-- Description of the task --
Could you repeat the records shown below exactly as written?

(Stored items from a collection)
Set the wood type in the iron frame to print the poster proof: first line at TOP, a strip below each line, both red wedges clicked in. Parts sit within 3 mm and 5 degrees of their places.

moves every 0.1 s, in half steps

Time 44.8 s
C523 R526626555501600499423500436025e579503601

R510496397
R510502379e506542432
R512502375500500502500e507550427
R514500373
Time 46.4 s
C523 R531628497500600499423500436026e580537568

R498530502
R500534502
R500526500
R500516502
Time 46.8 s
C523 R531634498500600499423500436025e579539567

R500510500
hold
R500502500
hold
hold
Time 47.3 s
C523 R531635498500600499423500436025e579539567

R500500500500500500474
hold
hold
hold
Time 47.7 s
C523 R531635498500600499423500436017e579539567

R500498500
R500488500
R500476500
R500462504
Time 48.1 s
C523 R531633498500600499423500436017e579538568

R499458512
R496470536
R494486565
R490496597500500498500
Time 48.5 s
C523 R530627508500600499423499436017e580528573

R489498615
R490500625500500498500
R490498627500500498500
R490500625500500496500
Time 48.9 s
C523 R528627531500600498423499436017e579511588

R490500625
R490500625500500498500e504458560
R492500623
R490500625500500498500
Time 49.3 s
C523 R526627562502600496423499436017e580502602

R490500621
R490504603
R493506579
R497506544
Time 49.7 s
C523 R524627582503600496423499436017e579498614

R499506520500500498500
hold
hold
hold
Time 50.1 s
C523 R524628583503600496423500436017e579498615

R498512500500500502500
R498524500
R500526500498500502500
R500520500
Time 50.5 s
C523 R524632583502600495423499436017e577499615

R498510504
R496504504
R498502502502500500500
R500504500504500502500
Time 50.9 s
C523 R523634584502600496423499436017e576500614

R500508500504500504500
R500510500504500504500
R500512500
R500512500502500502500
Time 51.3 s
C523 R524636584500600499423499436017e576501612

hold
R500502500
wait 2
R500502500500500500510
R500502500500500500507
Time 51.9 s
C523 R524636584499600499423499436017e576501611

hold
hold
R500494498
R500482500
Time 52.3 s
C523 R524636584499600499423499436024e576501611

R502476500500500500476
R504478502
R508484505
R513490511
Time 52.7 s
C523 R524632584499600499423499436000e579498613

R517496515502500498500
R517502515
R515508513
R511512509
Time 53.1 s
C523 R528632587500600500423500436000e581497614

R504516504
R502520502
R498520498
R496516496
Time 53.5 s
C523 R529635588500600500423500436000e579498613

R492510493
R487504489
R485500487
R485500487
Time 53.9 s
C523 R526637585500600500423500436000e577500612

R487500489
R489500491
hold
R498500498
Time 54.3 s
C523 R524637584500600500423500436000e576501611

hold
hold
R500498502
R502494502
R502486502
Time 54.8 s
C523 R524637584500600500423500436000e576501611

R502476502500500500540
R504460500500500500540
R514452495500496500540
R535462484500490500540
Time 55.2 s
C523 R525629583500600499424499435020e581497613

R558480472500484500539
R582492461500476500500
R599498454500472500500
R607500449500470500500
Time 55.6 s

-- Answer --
Set the wood type in the iron frame to print the poster proof: first line at TOP, a strip below each line, both red wedges clicked in. Parts sit within 3 mm and 5 degrees of their places.

moves every 0.1 s, in half steps

Time 44.8 s
C523 R526626555501600499423500436025e579503601

R510496397
R510502379e506542432
R512502375500500502500e507550427
R514500373
Time 46.4 s
C523 R531628497500600499423500436026e580537568

R498530502
R500534502
R500526500
R500516502
Time 46.8 s
C523 R531634498500600499423500436025e579539567

R500510500
hold
R500502500
hold
hold
Time 47.3 s
C523 R531635498500600499423500436025e579539567

R500500500500500500474
hold
hold
hold
Time 47.7 s
C523 R531635498500600499423500436017e579539567

R500498500
R500488500
R500476500
R500462504
Time 48.1 s
C523 R531633498500600499423500436017e579538568

R499458512
R496470536
R494486565
R490496597500500498500
Time 48.5 s
C523 R530627508500600499423499436017e580528573

R489498615
R490500625500500498500
R490498627500500498500
R490500625500500496500
Time 48.9 s
C523 R528627531500600498423499436017e579511588

R490500625
R490500625500500498500e504458560
R492500623
R490500625500500498500
Time 49.3 s
C523 R526627562502600496423499436017e580502602

R490500621
R490504603
R493506579
R497506544
Time 49.7 s
C523 R524627582503600496423499436017e579498614

R499506520500500498500
hold
hold
hold
Time 50.1 s
C523 R524628583503600496423500436017e579498615

R498512500500500502500
R498524500
R500526500498500502500
R500520500
Time 50.5 s
C523 R524632583502600495423499436017e577499615

R498510504
R496504504
R498502502502500500500
R500504500504500502500
Time 50.9 s
C523 R523634584502600496423499436017e576500614

R500508500504500504500
R500510500504500504500
R500512500
R500512500502500502500
Time 51.3 s
C523 R524636584500600499423499436017e576501612

hold
R500502500
wait 2
R500502500500500500510
R500502500500500500507
Time 51.9 s
C523 R524636584499600499423499436017e576501611

hold
hold
R500494498
R500482500
Time 52.3 s
C523 R524636584499600499423499436024e576501611

R502476500500500500476
R504478502
R508484505
R513490511
Time 52.7 s
C523 R524632584499600499423499436000e579498613

R517496515502500498500
R517502515
R515508513
R511512509
Time 53.1 s
C523 R528632587500600500423500436000e581497614

R504516504
R502520502
R498520498
R496516496
Time 53.5 s
C523 R529635588500600500423500436000e579498613

R492510493
R487504489
R485500487
R485500487
Time 53.9 s
C523 R526637585500600500423500436000e577500612

R487500489
R489500491
hold
R498500498
Time 54.3 s
C523 R524637584500600500423500436000e576501611

hold
hold
R500498502
R502494502
R502486502
Time 54.8 s
C523 R524637584500600500423500436000e576501611

R502476502500500500540
R504460500500500500540
R514452495500496500540
R535462484500490500540
Time 55.2 s
C523 R525629583500600499424499435020e581497613

R558480472500484500539
R582492461500476500500
R599498454500472500500
R607500449500470500500
Time 55.6 s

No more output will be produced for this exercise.